Think DivX 5 is about the only thing on your list that has a mac version.
DivX 3.11 = hacked MS MPEG4 V3 which was for windows.
DivX 4 was basically open divx which was cross platform, so it should be possible to compile libs for OSX. Creating say a quicktime plugin is a different matter though.
XviD, once again is cross platform, but what you are used to would be the directshow and VfW front ends. For OSX you would have ffmpeg, mencoder, etc.
Nimo codec pack is a collection of VfW and directshow codecs/filters. The "W" in VfW stands for Windows and macs don't have directshow either.
dshow in FFDShow = direct show which we already covered. However FFDShow is basically a dshow and VfW wrapper for libavcodec and various other opensource libs. All of which you should be able to compile under OSX.

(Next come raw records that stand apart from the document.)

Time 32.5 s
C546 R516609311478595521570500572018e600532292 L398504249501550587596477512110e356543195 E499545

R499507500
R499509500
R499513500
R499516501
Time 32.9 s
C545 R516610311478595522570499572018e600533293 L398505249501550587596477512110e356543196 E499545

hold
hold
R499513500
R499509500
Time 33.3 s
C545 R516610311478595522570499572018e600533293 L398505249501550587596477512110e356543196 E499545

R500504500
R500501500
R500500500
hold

Tsunami = similar situation as Nimo.
By the way your really shouldn't be installing codec packs. Especially not more than one at once.
For the latest source you would need to do a cvs checkout. I assume that OSX comes with some kind of compiler standard so compiling shouldn't be hard.
VLC already includes libavcodec, libavformat, libdts, etc. For encoding I would also suggest you check out ffmpegX, an OSX based GUI for ffmpeg and other opensource cross platform utils.
What I meant about the quicktime plugin bit is I guess it (quicktime) is the mac equiv to dshow/VfW.